Exclusively for Aviation Week, Scaled Composites has taken the wraps off the last design by company founder Burt Rutan, who retired in April. You can read the story in next week's Aviation Week & Space Technology.

All photos: Scaled Composites
The Model 367 BiPod is a two-seat, hybrid-electric roadable aircraft. Originally conceived as a rapid, low-cost electric testbed, the effort evolved into a flying car and was accelerated to allow Rutan, a long-time advocate of personal electric aircraft, to see the vehicle completed before his retirement.
The BiPod was brought from preliminary design to its first flight on 30 March 2011 in just four months. So far, the aircraft has made several short hops along the main runway at Mojave, California, each time propelled briefly into the air by building up speed using the battery-powered driving wheels. The electric-powered propellers are not yet installed.

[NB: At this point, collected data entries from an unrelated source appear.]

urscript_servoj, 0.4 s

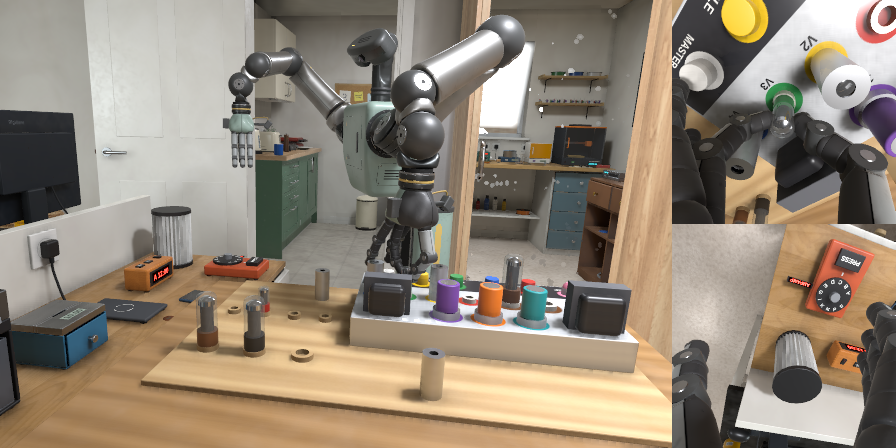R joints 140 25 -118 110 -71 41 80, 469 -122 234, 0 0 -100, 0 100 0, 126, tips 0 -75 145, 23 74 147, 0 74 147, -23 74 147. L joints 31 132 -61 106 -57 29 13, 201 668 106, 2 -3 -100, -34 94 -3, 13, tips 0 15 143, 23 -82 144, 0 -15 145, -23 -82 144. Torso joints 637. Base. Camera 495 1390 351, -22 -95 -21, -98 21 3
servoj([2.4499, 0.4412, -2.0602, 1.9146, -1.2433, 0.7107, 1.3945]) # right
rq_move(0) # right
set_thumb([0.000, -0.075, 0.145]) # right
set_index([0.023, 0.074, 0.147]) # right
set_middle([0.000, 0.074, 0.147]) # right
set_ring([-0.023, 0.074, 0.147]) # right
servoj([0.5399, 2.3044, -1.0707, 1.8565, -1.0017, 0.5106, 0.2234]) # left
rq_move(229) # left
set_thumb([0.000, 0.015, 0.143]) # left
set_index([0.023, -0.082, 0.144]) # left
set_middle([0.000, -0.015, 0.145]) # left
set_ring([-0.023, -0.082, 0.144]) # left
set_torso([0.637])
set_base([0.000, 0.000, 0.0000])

The flight-capable BiPod will have two 450cc internal-combustion engines, one per fuselage, driving generators feeding a distributed electrical power system. In road mode, this will power 15kW motors on driving wheels positoned aft in each fuselage behind steerable nose wheels.
In flight mode, the electrical system will power four 15kW motor-driven propellers, two on the wing and two on the horizontal stabilizer linking the tails. Lithium batteries in the nose, which are recharged in flight, provide additional power for takeoff and a reserve for at least two landing attempts in the event of an engine emergency.

The BiPod is designed to be driven like a car from the left-hand cockpit and flown as an aircraft from the right side. With a steering wheel in the left cockpit and flying controls in the right, the throttle is the only interlinked system between them.
Span is 31ft 10in with wings attached, and 7ft 11in with the wings removed and stowed between the fuselages. As an aircraft, it is designed to cruise at 200mph and fly for around 530 miles in higher-power mode and up to 760 miles at 100mph. As a car, the BiPod is designed for freeway speeds, urban driving and garage storage, with a range of 820 miles on a tank of gas and 35 miles on batteries alone.

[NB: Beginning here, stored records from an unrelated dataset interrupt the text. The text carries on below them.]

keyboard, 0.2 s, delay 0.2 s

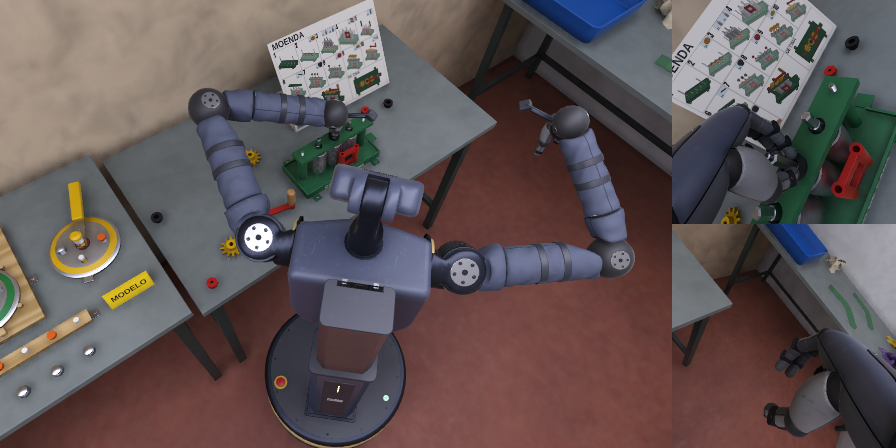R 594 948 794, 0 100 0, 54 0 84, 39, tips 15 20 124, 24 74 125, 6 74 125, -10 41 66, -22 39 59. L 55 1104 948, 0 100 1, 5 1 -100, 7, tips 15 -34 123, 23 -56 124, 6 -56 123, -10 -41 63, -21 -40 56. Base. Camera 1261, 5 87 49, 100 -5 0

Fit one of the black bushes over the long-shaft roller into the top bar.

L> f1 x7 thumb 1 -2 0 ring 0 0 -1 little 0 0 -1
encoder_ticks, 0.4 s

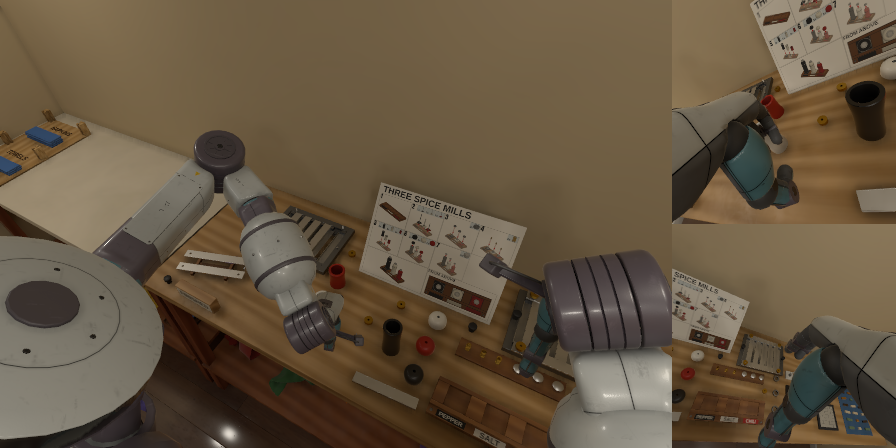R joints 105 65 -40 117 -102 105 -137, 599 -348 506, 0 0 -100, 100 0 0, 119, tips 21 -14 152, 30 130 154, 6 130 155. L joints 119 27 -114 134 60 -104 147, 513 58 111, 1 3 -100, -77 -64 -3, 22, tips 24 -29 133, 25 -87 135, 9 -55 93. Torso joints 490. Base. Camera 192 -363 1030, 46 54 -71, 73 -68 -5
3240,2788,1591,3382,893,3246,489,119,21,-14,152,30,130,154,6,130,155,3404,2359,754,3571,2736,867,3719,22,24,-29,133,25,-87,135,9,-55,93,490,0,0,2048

Scaled has taken the wraps off the BiPod to gauge outside interest in further development, as building roadable aircraft and kitplanes is not the Northrop Grumman subsidiary's business. Here's what the fully developed BiPod would look like, as a car and as an aircraft.


Scaled used the BiPod development effort as a chance for some of its new engineers to work with Rutan before he retired. President Doug Shane says Rutan "was here all the time - he worked really damned hard - and that was a good lesson to all our young engineers that you don't get something for nothing."

Shane says the frenzy of activity over the winter was reminiscent of his early career designing and building homebuilt aircraft. Daily Rutan worked on the shop floor with a team of fabricators and "could commonly be found sanding, shaping and fitting the unique details of the BiPod design late into the night - long after the shop technicians had clocked out."
"Furthermore, in order to meet Burt's personal deadlines, a large portion of BiPod's fiberglass and carbonfiber airframe was laid up over the weekends by a team of young volunteer engineers who were excited to test one more aircraft pior to his retirement," says Scaled.